Never go full Oscar retard.
This would be the only way I’d want someone to beat Ledger. But they’d have to get Sean Penn to award it to him.
No way Downey wins, the Academy has never done anything that cool nor will they ever.
I put on blackface and as soon as I stepped out of the bathroom, I was arrested for possesion of crack cocaine…..
im not gay….but i’d blow Downy, im just sayin. He’s that good.
fuck you “e”
Downey was the only redeeming factor of Tropic Thunder. The only.
There, I said it. Not that great of a movie.
ledger’s too dumbfounded to responded.
wait…
im not gay….but i’d blow Downy, im just sayin.
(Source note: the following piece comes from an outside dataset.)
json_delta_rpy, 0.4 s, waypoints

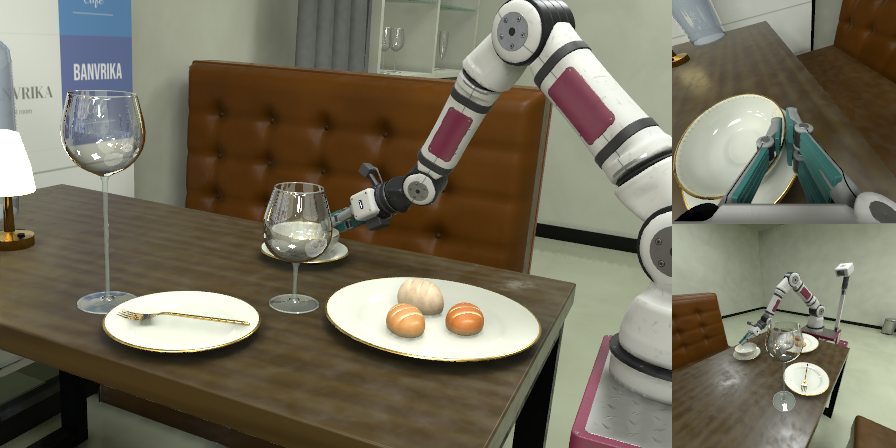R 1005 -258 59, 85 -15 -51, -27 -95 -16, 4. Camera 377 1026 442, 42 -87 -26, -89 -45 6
He’s that good.
Yeah, that bear sure is cute.
[serious]
The academy totally hosed RJD by not giving him the Oscar for Chaplin. (Really Al Pacino for Scent of a Woman, Hooo AAAYYYH) Give Heath some dead guy Oscar or something. RDJ >>> HL.
[/serious]
Personally, I still think Ledger deserves it more than Downey, but I think it would be awesome if they let Kirk Lazarus accept the award for Ledger.
Oh, and RDJ doing the commentary on the DVD in character, comedy gold. Even if you don’t remember the line, “I don’t break character until I finish the DVD commentary.” from the movie.
‘responded,’ in the future actually means, ‘respond’
fuck you guys
I don’t break character until the cops show up and start asking questions about all the missing hookers and why is there a white panel van in my garage with no plates and blacked out windows.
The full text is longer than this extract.